Mali : le Jnim exploite les mines d’or pour alimenter ses offensives
Les groupes armés opérant dans le Sahel ont trouvé une source de financement aussi lucrative que controversée : les gisements d’or malien. Parmi eux, le Jnim (Groupe de soutien à l’islam et aux musulmans) s’illustre par une stratégie redoutable, ciblant spécifiquement les entreprises chinoises dans les zones minières du pays.
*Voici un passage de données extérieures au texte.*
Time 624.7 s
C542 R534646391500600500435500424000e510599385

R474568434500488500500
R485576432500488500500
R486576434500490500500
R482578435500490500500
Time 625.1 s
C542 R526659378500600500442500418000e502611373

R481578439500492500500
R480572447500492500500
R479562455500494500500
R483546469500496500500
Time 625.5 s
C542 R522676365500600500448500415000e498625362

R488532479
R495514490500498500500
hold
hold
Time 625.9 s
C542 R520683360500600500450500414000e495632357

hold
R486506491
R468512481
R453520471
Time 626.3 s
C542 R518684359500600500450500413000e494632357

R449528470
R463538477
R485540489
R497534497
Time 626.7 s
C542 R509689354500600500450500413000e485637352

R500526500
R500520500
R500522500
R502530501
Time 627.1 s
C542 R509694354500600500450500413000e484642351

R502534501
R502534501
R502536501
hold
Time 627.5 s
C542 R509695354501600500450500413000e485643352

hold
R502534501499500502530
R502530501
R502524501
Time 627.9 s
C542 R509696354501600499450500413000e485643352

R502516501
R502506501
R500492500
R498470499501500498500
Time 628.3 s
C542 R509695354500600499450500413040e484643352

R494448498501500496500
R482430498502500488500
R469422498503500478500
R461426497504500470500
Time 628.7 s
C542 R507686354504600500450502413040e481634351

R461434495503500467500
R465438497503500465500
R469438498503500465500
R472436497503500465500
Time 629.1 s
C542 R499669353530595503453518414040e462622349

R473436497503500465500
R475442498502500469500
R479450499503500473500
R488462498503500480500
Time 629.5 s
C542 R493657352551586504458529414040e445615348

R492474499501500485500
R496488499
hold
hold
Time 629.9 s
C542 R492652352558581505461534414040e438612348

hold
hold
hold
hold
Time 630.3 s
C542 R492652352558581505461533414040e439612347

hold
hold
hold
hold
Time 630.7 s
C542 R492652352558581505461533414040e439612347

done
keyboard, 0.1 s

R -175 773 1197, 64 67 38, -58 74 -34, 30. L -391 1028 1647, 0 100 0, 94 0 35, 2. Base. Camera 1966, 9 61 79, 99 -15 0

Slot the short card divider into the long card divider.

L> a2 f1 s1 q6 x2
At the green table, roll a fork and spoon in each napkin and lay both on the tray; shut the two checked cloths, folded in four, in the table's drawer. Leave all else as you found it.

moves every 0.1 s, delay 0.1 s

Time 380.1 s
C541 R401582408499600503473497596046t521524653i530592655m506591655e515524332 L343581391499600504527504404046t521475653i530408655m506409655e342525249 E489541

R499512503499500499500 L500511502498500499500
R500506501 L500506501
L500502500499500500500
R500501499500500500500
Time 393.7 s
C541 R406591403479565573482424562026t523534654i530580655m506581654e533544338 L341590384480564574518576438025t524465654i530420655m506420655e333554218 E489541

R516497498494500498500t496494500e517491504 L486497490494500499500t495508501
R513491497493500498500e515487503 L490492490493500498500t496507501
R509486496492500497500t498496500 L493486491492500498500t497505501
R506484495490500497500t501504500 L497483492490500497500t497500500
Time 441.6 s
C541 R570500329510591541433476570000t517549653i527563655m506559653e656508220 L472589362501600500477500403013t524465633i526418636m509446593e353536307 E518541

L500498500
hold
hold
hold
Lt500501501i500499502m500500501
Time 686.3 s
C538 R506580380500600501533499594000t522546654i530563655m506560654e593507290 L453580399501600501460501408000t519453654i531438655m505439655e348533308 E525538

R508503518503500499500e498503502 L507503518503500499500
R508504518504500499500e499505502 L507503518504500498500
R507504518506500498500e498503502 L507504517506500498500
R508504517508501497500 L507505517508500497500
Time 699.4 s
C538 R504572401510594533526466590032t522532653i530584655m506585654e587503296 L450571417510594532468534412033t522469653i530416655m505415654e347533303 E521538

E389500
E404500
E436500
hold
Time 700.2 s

une mainmise jihadiste sur les ressources stratégiques
Depuis plusieurs années, le Mali, riche en ressources naturelles, est devenu un terrain de prédilection pour les groupes extrémistes. Le Jnim, affilié à Al-Qaïda, a perfectionné une méthode d’extorsion méthodique : rançonner les orpailleurs et sociétés minières, en particulier celles venues de Chine, pour alimenter ses campagnes militaires et renforcer son influence.
Les sites aurifères du Mali représentent une manne financière inestimable. En imposant des taxes forcées, des paiements de protection ou en détournant directement une partie de la production, les jihadistes génèrent des millions de dollars chaque année. Ces fonds servent ensuite à acheter des armes, à recruter des combattants et à étendre leur emprise territoriale.
des attaques ciblées contre des intérêts étrangers
Les exploitations minières chinoises, souvent perçues comme des cibles faciles en raison de leur isolement géographique et de leurs moyens de sécurité limités, sont régulièrement victimes d’enlèvements, de vols ou de menaces. Les jihadistes n’hésitent pas à prendre en otage des responsables ou à saisir du matériel pour exiger des rançons colossales.
Ces pratiques ont poussé certaines sociétés à cesser leurs activités ou à quitter le pays, fragilisant davantage l’économie locale. Pourtant, malgré les risques, de nombreux investisseurs étrangers continuent d’affluer vers le Mali, attirés par le potentiel aurifère du sous-sol.
un équilibre précaire entre sécurité et rentabilité
Face à cette menace persistante, les autorités maliennes, soutenues par des partenaires internationaux, tentent de renforcer la protection des zones minières. Cependant, la tâche s’avère ardue : les groupes armés opèrent dans des régions difficilement accessibles, où l’État peine à imposer son autorité.
Les compagnies minières doivent désormais composer avec un environnement de plus en plus hostile. Certaines ont renforcé leurs dispositifs de sécurité, tandis que d’autres négocient directement avec les autorités locales pour éviter les conflits. Pourtant, la financiarisation du terrorisme par l’or reste un défis majeur pour la stabilité du Sahel.
Dans ce contexte, la question se pose : comment concilier exploitation minière et sécurité des travailleurs, sans alimenter indirectement les groupes armés ? Une équation complexe qui dépasse largement les frontières du Mali.